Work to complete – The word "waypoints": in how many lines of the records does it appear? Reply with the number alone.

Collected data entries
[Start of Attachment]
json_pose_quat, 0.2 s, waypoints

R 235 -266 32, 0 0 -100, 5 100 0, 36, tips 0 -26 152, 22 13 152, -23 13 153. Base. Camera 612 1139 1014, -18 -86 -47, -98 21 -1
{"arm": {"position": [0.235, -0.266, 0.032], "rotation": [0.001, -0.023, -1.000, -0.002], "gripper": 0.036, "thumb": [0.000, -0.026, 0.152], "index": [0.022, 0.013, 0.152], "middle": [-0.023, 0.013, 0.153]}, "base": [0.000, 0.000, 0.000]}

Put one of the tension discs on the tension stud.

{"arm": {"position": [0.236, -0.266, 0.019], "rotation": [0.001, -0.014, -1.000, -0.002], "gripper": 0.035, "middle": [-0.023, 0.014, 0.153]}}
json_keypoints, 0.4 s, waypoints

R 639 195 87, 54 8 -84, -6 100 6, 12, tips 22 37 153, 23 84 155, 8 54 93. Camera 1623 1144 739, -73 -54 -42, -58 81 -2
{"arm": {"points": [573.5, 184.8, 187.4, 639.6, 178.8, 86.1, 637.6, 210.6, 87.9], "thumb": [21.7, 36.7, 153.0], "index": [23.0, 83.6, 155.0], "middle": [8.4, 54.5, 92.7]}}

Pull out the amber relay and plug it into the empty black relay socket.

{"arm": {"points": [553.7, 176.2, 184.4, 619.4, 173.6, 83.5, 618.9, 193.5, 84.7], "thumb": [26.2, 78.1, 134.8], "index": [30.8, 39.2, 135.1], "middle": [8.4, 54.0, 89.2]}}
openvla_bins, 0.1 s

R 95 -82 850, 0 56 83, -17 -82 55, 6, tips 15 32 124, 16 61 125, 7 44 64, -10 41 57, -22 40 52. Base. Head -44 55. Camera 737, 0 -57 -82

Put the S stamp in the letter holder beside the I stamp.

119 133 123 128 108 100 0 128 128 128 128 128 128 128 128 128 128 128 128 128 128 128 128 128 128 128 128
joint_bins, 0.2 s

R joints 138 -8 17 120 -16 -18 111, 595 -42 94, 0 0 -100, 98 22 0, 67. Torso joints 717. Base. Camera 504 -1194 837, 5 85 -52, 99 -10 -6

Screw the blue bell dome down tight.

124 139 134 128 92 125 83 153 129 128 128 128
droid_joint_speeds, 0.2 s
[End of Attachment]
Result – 2